Remember when we used to make plans? It was so long ago now you may not remember, but we actually used to start booking our holiday travel in the summer before prices rose to unaffordable levels. That’s right: We could predict what the world would be like months in advance back then.
Times have certainly changed; now, some travelers are starting to wonder whether and how to plan for the holidays. Does it make sense to buy plane tickets? What about using points and miles? And what are the chances of a second (or is it third?) wave of the pandemic?
I’ve spent the last few months wading through COVID-19 travel policies, spreadsheets full of airfare and hotel data and other boring industry effluvia so you don’t have to. And I’ve got a few nuggets of advice for anyone thinking about booking holiday travel.
For starters: Why rush?
Should I book now?
Years of conditioning have taught us all the perils of waiting until the last minute. But if you haven’t noticed, this year is not like the others, and travel demand is unlikely to reach normal no matter what happens in the next few months.

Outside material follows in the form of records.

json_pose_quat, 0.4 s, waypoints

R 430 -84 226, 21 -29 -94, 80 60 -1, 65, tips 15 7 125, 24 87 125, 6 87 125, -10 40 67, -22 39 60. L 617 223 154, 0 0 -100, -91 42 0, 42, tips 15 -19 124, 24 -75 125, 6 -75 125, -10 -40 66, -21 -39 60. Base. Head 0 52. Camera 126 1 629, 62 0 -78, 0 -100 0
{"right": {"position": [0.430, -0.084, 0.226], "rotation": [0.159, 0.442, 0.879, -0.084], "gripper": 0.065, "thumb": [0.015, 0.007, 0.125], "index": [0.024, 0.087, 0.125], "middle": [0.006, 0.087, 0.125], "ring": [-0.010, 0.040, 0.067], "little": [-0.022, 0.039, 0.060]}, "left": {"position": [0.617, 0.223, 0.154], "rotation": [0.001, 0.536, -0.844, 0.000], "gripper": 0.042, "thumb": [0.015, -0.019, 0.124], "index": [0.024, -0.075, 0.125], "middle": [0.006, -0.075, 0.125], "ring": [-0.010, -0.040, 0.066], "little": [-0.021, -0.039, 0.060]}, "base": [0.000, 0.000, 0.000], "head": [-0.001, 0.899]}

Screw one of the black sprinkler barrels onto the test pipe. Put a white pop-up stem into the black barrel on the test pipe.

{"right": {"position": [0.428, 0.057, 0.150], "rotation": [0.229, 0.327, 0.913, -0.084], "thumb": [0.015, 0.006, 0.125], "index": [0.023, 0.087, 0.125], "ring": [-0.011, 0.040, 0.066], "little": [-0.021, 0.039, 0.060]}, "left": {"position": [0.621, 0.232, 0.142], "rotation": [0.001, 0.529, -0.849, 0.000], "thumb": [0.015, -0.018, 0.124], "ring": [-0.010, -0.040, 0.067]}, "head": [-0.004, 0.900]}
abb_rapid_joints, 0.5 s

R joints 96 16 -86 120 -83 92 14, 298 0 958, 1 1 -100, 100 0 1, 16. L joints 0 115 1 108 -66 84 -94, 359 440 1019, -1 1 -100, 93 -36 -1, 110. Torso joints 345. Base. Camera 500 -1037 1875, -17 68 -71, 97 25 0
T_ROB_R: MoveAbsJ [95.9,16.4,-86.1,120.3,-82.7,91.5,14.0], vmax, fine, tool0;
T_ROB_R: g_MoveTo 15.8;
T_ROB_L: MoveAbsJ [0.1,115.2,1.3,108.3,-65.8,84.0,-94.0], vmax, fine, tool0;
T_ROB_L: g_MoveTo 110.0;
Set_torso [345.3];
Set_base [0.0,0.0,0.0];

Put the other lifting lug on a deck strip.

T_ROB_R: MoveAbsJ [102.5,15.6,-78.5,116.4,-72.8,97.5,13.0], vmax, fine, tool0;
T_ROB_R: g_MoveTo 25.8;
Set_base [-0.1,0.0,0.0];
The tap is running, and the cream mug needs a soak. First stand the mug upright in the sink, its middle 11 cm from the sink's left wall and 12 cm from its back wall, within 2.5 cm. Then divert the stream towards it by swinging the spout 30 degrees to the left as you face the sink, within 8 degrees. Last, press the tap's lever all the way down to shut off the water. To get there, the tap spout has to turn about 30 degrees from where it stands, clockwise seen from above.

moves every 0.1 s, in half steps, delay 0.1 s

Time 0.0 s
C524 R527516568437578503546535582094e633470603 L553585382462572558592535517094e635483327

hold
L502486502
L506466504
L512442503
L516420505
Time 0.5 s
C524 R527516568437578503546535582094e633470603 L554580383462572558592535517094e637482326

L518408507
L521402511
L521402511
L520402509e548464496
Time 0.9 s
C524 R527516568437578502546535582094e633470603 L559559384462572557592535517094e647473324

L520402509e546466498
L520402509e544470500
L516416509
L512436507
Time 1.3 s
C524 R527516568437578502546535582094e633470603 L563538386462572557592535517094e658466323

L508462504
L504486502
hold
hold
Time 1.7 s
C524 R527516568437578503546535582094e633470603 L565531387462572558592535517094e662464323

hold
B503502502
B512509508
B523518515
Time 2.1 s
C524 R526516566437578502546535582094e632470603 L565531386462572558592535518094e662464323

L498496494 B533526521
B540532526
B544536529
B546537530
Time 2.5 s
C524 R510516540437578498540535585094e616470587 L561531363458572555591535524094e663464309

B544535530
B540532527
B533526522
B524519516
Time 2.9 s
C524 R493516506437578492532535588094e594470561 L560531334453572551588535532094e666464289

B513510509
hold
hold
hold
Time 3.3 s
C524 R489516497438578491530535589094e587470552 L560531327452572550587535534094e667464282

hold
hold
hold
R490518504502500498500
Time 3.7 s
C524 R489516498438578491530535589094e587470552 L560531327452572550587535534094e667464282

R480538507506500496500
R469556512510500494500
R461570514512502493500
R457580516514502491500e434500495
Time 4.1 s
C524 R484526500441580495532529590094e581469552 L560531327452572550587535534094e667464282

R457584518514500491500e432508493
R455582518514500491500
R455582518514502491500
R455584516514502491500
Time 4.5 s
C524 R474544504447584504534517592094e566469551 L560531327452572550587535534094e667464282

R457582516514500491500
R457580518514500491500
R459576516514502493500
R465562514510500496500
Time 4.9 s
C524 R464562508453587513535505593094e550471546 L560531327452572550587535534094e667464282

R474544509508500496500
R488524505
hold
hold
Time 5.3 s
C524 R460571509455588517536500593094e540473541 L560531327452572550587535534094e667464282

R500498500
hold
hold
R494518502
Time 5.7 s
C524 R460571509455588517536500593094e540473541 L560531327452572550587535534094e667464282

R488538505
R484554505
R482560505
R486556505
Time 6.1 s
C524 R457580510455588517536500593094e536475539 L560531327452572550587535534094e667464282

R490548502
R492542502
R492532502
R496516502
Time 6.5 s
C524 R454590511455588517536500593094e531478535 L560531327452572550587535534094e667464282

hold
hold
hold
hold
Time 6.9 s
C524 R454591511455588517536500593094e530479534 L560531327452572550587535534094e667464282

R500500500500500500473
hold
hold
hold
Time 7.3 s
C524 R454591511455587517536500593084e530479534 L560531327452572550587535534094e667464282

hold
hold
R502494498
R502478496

In other words: You shouldn’t feel any rush to book travel until you’re ready.
In fact, you might end up paying more if you book in advance rather than closer to your travel dates. Recently, I analyzed a bunch of hotel price data and found that the cost of booking the same room dropped dramatically when booking 15 days in advance, compared to booking four months in advance.
That is, the same rooms cost an average of $157 when booked within 15 days compared to $212 when booked four months in advance. And while this trend might not hold into the winter or through the holidays, it’s certainly a good indication that you’re unlikely to save money by booking hotel rooms now.
The trend isn’t quite as dramatic for airfare, though it's possibly more remarkable, since booking within 15 days has historically been a recipe for getting fleeced.
Which airline should I fly?
This one’s easier: Delta.
We performed a big analysis of airline policies in response to COVID-19 and found that Delta had the best overall rating, with Southwest and Alaska hot on its heels.
I won’t bore you with all the details here, but some of the factors we took into consideration include:
Mask policy enforcement.
Blocking seats and limiting capacity.
Offering flexible change and cancellation policies.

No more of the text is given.